I assume it is recommended to have a separate index for products, users, and the other model? It's seems best to keep the index from getting too bloated? Am I on the right track here?
All the models are indexed in the same index. And sunspot will also index the classnames into the index.
I'm programming a website that allows users to post classified ads with detailed fields for different types of items they are selling. However, I have a question about the best database schema.
The site features many categories (eg. Cars, Computers, Cameras) and each category of ads have their own distinct fields. For example, Cars have attributes such as number of doors, make, model, and horsepower while Computers have attributes such as CPU, RAM, Motherboard Model, etc.
Now since they are all listings, I was thinking of a polymorphic approach, creating a parent LISTINGS table and a different child table for each of the different categories (COMPUTERS, CARS, CAMERAS). Each child table will have a listing_id that will link back to the LISTINGS TABLE. So when a listing is fetched, it would fetch a row from LISTINGS joined by the linked row in the associated child table.
LISTINGS
-listing_id
-user_id
-email_address
-date_created
-description
CARS
-car_id
-listing_id
-make
-model
-num_doors
-horsepower
COMPUTERS
-computer_id
-listing_id
-cpu
-ram
-motherboard_model
Now, is this schema a good design pattern or are there better ways to do this?
I considered single inheritance but quickly brushed off the thought because the table will get too large too quickly, but then another dilemma came to mind - if the user does a global search on all the listings, then that means I will have to query each child table separately. What happens if I have over 100 different categories, wouldn't it be inefficient?
I also thought of another approach where there is a master table (meta table) that defines the fields in each category and a field table that stores the field values of each listing, but would that go against database normalization?
How would sites like Kijiji do it?
Your database design is fine. No reason to change what you've got. I've seen the search done a few ways. One is to have your search stored procedure join all the tables you need to search across and index the columns to be searched. The second way I've seen it done which worked pretty well was to have a table that is only used for search which gets a copy of whatever fields that need to be searched. Then you would put triggers on those fields and update the search table.

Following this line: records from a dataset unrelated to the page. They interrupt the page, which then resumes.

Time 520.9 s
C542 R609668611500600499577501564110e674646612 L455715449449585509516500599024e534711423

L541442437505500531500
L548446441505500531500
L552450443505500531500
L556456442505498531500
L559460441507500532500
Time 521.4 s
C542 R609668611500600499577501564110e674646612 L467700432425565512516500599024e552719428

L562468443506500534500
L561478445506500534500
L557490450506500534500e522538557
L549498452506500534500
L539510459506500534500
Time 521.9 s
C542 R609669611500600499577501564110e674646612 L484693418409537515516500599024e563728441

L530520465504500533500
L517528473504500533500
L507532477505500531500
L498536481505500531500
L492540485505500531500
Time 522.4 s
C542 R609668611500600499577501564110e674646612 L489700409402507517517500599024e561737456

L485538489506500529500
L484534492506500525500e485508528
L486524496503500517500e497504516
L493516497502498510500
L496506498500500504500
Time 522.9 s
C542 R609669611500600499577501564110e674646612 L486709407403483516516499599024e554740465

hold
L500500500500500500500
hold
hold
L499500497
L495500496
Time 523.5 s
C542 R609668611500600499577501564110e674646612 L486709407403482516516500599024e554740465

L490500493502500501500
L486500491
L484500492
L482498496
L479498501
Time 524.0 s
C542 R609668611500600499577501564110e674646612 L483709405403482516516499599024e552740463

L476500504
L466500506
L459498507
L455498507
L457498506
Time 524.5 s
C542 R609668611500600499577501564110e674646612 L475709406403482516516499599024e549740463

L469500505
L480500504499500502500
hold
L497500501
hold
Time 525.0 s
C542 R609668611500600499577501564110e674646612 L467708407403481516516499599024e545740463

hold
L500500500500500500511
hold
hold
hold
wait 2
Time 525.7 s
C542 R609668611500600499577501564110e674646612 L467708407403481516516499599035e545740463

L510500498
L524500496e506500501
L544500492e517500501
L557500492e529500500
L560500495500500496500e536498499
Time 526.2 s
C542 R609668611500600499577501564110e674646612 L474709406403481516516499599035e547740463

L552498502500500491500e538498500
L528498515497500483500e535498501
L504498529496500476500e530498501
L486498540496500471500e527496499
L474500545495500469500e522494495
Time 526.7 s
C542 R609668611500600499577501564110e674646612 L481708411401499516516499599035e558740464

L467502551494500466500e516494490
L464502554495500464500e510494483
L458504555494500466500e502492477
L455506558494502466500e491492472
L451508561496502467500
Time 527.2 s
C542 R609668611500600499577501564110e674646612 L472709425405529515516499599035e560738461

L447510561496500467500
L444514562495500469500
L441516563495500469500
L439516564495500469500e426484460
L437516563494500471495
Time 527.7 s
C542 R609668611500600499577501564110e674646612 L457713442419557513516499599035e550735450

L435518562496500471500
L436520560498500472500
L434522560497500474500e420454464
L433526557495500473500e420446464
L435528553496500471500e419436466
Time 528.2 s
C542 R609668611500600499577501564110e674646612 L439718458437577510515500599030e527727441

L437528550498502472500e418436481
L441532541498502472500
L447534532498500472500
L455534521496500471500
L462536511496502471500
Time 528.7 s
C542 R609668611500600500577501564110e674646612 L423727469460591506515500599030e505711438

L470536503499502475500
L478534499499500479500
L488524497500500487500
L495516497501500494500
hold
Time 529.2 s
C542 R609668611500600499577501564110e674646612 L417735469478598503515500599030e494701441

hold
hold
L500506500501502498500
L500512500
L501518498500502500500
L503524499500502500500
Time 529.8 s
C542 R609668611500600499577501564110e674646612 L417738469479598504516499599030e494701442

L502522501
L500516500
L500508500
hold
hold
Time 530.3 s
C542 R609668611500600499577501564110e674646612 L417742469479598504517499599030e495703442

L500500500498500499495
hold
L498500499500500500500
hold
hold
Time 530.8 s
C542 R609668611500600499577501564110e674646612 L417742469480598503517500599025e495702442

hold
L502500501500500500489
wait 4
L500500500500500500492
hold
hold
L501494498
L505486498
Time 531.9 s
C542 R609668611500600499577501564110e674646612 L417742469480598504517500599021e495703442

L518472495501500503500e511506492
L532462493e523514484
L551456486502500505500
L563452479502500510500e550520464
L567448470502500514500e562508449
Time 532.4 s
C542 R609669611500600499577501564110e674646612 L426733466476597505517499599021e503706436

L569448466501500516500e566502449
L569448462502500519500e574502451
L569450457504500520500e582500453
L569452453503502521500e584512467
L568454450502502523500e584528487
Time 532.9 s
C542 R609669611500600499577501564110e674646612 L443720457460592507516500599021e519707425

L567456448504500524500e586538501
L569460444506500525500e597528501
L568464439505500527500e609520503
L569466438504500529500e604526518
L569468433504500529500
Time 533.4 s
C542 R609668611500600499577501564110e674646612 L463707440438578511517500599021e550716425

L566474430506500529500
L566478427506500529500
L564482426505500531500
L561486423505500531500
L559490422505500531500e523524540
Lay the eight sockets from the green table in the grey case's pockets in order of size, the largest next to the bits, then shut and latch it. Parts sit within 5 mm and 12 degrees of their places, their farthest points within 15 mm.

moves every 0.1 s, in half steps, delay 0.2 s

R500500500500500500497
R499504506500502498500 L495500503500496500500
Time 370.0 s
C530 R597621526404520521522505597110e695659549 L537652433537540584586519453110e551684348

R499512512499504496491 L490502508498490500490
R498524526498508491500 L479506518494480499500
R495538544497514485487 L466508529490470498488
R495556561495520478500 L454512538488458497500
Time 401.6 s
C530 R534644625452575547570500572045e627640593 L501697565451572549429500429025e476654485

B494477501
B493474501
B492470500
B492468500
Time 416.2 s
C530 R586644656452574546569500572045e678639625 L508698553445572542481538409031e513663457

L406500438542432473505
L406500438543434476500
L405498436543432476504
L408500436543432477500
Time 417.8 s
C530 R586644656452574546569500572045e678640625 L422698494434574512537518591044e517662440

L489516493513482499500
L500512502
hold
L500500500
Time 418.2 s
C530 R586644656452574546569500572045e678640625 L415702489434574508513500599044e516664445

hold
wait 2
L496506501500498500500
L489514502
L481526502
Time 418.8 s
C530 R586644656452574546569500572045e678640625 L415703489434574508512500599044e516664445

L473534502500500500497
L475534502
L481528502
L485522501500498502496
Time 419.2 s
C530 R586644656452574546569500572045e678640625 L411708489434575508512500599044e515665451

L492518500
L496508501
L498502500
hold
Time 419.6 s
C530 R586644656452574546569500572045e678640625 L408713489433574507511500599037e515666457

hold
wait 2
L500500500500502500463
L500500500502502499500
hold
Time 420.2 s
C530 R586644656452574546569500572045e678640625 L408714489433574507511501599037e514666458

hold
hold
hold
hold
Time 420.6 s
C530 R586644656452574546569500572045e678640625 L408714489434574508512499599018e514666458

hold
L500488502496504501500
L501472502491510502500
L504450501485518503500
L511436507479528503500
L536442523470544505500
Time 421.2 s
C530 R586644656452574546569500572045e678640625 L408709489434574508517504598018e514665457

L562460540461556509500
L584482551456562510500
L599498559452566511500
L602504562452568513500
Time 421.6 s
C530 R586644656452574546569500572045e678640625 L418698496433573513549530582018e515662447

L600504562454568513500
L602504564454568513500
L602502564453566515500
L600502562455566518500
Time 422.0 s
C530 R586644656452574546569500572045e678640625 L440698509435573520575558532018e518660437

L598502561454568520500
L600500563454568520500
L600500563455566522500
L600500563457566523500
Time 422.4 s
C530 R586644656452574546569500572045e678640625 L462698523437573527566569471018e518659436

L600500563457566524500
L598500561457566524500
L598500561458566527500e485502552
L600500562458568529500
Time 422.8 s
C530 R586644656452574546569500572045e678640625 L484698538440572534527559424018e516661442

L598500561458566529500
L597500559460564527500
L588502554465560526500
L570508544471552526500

They both have drawbacks but I preferred the first to the second.
EDIT
You need the following tables.
Categories
- Id
- Description
CategoriesListingsXref
- CategoryId
- ListingId
With this cross reference model you can join all your listings for a given category during search. Then add a little dynamic sql (because it's easier to understand) and build up your query to include the field(s) you want to search against and call execute on your query.
That's it.
EDIT 2
This seems to be a little bigger discussion that we can fin in these comment boxes. But, anything we would discuss can be understood by reading the following post.
http://www.sommarskog.se/dyn-search-2008.html
It is really complete and shows you more than 1 way of doing it with pro's and cons.
Good luck.
I think the design you have chosen will be good for the scenario you just described. Though I'm not sure if the sub class tables should have their own ID. Since a CAR is a Listing, it makes sense that the values are from the same "domain".
In the typical classified ads site, the data for an ad is written once and then is basically read-only. You can exploit this and store the data in a second set of tables that are more optimized for searching in just the way you want the users to search. Also, the search problem only really exists for a "general" search. Once the user picks a certain type of ad, you can switch to the sub class tables in order to do more advanced search (RAM > 4gb, cpu = overpowered).